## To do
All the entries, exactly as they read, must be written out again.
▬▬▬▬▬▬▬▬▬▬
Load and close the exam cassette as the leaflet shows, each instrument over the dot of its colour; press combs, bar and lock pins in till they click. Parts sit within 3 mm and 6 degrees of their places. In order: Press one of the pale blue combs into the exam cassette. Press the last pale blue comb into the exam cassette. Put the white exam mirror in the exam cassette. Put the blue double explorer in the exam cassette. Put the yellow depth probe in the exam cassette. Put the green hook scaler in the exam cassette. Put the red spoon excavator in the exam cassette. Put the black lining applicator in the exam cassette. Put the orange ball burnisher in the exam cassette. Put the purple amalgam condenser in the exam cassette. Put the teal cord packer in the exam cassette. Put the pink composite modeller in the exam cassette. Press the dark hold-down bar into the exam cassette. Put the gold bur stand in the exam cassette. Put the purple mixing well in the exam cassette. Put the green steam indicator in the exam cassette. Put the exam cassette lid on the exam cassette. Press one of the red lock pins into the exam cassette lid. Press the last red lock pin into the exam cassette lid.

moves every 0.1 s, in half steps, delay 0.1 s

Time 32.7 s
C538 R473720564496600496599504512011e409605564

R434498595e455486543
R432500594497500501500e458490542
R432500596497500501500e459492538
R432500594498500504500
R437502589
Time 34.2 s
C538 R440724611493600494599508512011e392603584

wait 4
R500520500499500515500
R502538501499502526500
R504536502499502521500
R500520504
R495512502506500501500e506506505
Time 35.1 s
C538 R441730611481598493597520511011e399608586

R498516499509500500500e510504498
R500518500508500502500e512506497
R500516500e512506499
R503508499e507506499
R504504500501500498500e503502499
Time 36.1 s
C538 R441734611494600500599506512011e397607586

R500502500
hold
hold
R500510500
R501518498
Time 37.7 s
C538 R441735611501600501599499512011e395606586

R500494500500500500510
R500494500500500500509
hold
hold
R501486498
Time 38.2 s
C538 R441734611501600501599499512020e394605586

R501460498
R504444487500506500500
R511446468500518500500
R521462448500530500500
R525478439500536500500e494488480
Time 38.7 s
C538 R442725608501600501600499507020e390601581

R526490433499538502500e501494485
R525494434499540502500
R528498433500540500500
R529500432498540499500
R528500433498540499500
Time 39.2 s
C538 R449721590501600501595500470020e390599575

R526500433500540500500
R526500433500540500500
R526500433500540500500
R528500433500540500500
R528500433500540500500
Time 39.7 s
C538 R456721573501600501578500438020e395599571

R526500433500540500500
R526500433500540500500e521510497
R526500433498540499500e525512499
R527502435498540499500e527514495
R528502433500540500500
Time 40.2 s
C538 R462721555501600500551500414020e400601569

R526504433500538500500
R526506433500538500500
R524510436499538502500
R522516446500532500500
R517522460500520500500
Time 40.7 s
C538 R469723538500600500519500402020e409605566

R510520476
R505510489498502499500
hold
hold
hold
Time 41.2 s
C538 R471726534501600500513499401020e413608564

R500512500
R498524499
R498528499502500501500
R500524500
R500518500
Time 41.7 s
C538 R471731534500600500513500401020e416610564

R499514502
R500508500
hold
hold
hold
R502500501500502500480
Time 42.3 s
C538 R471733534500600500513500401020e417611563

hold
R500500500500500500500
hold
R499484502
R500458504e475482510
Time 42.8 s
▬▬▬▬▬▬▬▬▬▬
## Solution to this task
Load and close the exam cassette as the leaflet shows, each instrument over the dot of its colour; press combs, bar and lock pins in till they click. Parts sit within 3 mm and 6 degrees of their places. In order: Press one of the pale blue combs into the exam cassette. Press the last pale blue comb into the exam cassette. Put the white exam mirror in the exam cassette. Put the blue double explorer in the exam cassette. Put the yellow depth probe in the exam cassette. Put the green hook scaler in the exam cassette. Put the red spoon excavator in the exam cassette. Put the black lining applicator in the exam cassette. Put the orange ball burnisher in the exam cassette. Put the purple amalgam condenser in the exam cassette. Put the teal cord packer in the exam cassette. Put the pink composite modeller in the exam cassette. Press the dark hold-down bar into the exam cassette. Put the gold bur stand in the exam cassette. Put the purple mixing well in the exam cassette. Put the green steam indicator in the exam cassette. Put the exam cassette lid on the exam cassette. Press one of the red lock pins into the exam cassette lid. Press the last red lock pin into the exam cassette lid.

moves every 0.1 s, in half steps, delay 0.1 s

Time 32.7 s
C538 R473720564496600496599504512011e409605564

R434498595e455486543
R432500594497500501500e458490542
R432500596497500501500e459492538
R432500594498500504500
R437502589
Time 34.2 s
C538 R440724611493600494599508512011e392603584

wait 4
R500520500499500515500
R502538501499502526500
R504536502499502521500
R500520504
R495512502506500501500e506506505
Time 35.1 s
C538 R441730611481598493597520511011e399608586

R498516499509500500500e510504498
R500518500508500502500e512506497
R500516500e512506499
R503508499e507506499
R504504500501500498500e503502499
Time 36.1 s
C538 R441734611494600500599506512011e397607586

R500502500
hold
hold
R500510500
R501518498
Time 37.7 s
C538 R441735611501600501599499512011e395606586

R500494500500500500510
R500494500500500500509
hold
hold
R501486498
Time 38.2 s
C538 R441734611501600501599499512020e394605586

R501460498
R504444487500506500500
R511446468500518500500
R521462448500530500500
R525478439500536500500e494488480
Time 38.7 s
C538 R442725608501600501600499507020e390601581

R526490433499538502500e501494485
R525494434499540502500
R528498433500540500500
R529500432498540499500
R528500433498540499500
Time 39.2 s
C538 R449721590501600501595500470020e390599575

R526500433500540500500
R526500433500540500500
R526500433500540500500
R528500433500540500500
R528500433500540500500
Time 39.7 s
C538 R456721573501600501578500438020e395599571

R526500433500540500500
R526500433500540500500e521510497
R526500433498540499500e525512499
R527502435498540499500e527514495
R528502433500540500500
Time 40.2 s
C538 R462721555501600500551500414020e400601569

R526504433500538500500
R526506433500538500500
R524510436499538502500
R522516446500532500500
R517522460500520500500
Time 40.7 s
C538 R469723538500600500519500402020e409605566

R510520476
R505510489498502499500
hold
hold
hold
Time 41.2 s
C538 R471726534501600500513499401020e413608564

R500512500
R498524499
R498528499502500501500
R500524500
R500518500
Time 41.7 s
C538 R471731534500600500513500401020e416610564

R499514502
R500508500
hold
hold
hold
R502500501500502500480
Time 42.3 s
C538 R471733534500600500513500401020e417611563

hold
R500500500500500500500
hold
R499484502
R500458504e475482510
Time 42.8 s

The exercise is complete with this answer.